At first glance, I would say that we probably need to introduce a new class, which would 1) expose public methods that can be unit tested but 2) not be exposed in the public interface of your API.

As an example, let's imagine that you are designing an API for a car. To implement the API, you will need an engine (with complex behavior). You want to fully test your engine, but you don't want to expose details to the clients of the car API (all I know about my car is how to push the start button and how to switch the radio channel).

In that case, what I would do is something like that:

public class Engine {
  public void doActionOnEngine() {}
  public void doOtherActionOnEngine() {}
}


public class Car {
  private Engine engine;

  // the setter is used for dependency injection
  public void setEngine(Engine engine) {
    this.engine = engine;
  }

  // notice that there is no getter for engine

  public void doActionOnCar() {
    engine.doActionOnEngine();
  }

  public void doOtherActionOnCar() {
    engine.doActionOnEngine();
    engine.doOtherActionOnEngine(),
  }
}

For the people using the Car API, there is no way to access the engine directly, so there is no risk to do harm. On the other hand, it is possible to fully unit test the engine.

Answer 2

Dependency Injection (DI) and Single Responsibility Principle (SRP) are highly related.

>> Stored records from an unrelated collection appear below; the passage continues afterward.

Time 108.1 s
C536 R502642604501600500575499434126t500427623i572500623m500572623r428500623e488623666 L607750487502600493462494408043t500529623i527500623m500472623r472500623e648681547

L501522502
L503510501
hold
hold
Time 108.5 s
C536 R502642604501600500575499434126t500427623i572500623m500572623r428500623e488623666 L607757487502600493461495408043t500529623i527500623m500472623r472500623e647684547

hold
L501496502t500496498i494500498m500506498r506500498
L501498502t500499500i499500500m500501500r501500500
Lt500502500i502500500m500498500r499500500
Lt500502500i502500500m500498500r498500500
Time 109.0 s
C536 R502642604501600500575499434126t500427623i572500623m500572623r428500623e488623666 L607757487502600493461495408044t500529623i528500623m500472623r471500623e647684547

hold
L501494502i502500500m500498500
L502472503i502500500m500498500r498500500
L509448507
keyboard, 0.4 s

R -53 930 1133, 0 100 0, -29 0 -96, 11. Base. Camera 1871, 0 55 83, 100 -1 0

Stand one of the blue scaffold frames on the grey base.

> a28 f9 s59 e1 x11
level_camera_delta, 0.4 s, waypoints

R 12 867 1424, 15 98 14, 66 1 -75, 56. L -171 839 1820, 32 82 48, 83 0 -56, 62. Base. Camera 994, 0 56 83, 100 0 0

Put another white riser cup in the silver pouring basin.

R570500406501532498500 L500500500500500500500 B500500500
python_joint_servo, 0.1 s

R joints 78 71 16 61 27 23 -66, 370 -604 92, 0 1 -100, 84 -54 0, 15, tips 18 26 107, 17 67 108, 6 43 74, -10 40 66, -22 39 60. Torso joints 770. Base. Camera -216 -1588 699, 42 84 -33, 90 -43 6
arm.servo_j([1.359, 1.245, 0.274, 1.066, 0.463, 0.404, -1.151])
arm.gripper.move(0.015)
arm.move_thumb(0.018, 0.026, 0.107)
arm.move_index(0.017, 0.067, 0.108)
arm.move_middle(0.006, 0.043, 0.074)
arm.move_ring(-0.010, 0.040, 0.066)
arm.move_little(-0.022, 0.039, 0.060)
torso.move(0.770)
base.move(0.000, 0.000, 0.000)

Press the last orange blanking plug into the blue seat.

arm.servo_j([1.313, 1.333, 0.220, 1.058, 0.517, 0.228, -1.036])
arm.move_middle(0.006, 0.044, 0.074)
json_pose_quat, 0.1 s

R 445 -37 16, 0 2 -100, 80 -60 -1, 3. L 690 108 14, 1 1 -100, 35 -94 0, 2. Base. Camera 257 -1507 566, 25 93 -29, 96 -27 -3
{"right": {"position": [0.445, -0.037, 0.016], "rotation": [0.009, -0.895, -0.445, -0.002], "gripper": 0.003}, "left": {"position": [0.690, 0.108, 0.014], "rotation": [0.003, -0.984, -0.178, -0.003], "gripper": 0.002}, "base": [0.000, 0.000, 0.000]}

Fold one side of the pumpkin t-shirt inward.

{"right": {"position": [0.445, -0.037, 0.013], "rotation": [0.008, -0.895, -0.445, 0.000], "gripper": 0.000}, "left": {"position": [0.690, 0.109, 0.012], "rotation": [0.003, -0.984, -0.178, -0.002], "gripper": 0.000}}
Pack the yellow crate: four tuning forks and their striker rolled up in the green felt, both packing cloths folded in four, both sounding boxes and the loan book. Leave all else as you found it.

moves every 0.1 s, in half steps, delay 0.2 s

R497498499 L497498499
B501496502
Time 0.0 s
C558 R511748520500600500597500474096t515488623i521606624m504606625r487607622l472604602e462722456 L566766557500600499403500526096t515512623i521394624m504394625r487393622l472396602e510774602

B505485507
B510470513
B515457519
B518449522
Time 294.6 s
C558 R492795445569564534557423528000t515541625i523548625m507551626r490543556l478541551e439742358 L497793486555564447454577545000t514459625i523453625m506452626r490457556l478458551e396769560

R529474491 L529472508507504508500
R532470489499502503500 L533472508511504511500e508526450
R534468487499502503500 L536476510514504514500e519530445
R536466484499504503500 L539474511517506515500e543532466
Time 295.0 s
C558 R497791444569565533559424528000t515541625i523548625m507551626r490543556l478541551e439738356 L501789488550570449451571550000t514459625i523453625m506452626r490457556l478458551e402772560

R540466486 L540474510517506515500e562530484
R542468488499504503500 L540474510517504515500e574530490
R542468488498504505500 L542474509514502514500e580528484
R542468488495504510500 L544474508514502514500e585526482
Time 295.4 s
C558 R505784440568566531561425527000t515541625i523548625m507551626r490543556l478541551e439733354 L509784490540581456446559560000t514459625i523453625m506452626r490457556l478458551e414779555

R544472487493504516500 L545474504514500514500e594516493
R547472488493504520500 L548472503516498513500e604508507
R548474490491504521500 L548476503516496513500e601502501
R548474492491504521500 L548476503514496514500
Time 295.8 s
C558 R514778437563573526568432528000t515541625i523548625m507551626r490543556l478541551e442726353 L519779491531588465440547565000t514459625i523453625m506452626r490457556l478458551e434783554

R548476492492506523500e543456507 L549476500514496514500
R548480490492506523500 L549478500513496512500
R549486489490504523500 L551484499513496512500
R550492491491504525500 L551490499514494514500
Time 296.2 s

SRP is basicly stating that each class should only do one thing and delegate all other matters to separate classes. For instance, your serializeMessageObjects method should be extracted into its own class -- let's call it MessageObjectSerializer.

DI means injecting (passing) the MessageObjectSerializer object as an argument to your MessageQueue object -- either in the constructor or in the call to the consumeMessages method. You can use DI frameworks to do this for, but I recommend to do it manually, to get the concept.

Now, if you create an interface for the MessageObjectSerializer, you can pass that to the MessageQueue, and then you get the full value of the pattern, as you can create mocks/stubs for easy testing. Suddenly, consumeMessages doesn't have to pay attention to how serializeMessageObjects behaves.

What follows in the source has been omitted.